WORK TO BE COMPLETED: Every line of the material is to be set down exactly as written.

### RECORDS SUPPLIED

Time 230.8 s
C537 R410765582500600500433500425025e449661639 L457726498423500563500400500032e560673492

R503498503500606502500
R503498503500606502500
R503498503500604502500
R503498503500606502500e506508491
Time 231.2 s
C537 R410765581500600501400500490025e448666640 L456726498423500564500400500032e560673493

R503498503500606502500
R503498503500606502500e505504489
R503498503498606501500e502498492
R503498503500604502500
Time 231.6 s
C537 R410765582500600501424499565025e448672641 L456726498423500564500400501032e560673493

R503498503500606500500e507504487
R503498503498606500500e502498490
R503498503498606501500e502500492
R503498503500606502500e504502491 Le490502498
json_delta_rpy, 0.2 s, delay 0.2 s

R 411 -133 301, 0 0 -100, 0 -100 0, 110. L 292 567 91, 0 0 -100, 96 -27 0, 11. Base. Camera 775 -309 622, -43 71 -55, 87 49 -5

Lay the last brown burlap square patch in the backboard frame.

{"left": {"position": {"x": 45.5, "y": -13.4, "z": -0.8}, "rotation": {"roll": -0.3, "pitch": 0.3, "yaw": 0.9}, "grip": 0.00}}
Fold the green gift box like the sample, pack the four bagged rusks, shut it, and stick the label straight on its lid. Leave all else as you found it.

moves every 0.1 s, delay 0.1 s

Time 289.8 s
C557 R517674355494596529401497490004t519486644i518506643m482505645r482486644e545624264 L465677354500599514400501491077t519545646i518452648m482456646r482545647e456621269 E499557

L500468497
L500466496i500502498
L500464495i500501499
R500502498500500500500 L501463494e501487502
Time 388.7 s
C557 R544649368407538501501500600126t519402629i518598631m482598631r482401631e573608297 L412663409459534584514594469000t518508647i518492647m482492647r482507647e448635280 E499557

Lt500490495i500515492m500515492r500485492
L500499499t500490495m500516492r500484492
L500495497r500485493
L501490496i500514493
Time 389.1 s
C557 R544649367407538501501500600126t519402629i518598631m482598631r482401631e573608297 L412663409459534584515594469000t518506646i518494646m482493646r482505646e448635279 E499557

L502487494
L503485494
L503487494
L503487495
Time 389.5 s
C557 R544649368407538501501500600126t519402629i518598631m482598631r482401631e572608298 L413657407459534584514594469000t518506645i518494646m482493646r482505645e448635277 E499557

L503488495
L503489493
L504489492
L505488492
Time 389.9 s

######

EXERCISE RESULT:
Time 230.8 s
C537 R410765582500600500433500425025e449661639 L457726498423500563500400500032e560673492

R503498503500606502500
R503498503500606502500
R503498503500604502500
R503498503500606502500e506508491
Time 231.2 s
C537 R410765581500600501400500490025e448666640 L456726498423500564500400500032e560673493

R503498503500606502500
R503498503500606502500e505504489
R503498503498606501500e502498492
R503498503500604502500
Time 231.6 s
C537 R410765582500600501424499565025e448672641 L456726498423500564500400501032e560673493

R503498503500606500500e507504487
R503498503498606500500e502498490
R503498503498606501500e502500492
R503498503500606502500e504502491 Le490502498
json_delta_rpy, 0.2 s, delay 0.2 s

R 411 -133 301, 0 0 -100, 0 -100 0, 110. L 292 567 91, 0 0 -100, 96 -27 0, 11. Base. Camera 775 -309 622, -43 71 -55, 87 49 -5

Lay the last brown burlap square patch in the backboard frame.

{"left": {"position": {"x": 45.5, "y": -13.4, "z": -0.8}, "rotation": {"roll": -0.3, "pitch": 0.3, "yaw": 0.9}, "grip": 0.00}}
Fold the green gift box like the sample, pack the four bagged rusks, shut it, and stick the label straight on its lid. Leave all else as you found it.

moves every 0.1 s, delay 0.1 s

Time 289.8 s
C557 R517674355494596529401497490004t519486644i518506643m482505645r482486644e545624264 L465677354500599514400501491077t519545646i518452648m482456646r482545647e456621269 E499557

L500468497
L500466496i500502498
L500464495i500501499
R500502498500500500500 L501463494e501487502
Time 388.7 s
C557 R544649368407538501501500600126t519402629i518598631m482598631r482401631e573608297 L412663409459534584514594469000t518508647i518492647m482492647r482507647e448635280 E499557

Lt500490495i500515492m500515492r500485492
L500499499t500490495m500516492r500484492
L500495497r500485493
L501490496i500514493
Time 389.1 s
C557 R544649367407538501501500600126t519402629i518598631m482598631r482401631e573608297 L412663409459534584515594469000t518506646i518494646m482493646r482505646e448635279 E499557

L502487494
L503485494
L503487494
L503487495
Time 389.5 s
C557 R544649368407538501501500600126t519402629i518598631m482598631r482401631e572608298 L413657407459534584514594469000t518506645i518494646m482493646r482505645e448635277 E499557

L503488495
L503489493
L504489492
L505488492
Time 389.9 s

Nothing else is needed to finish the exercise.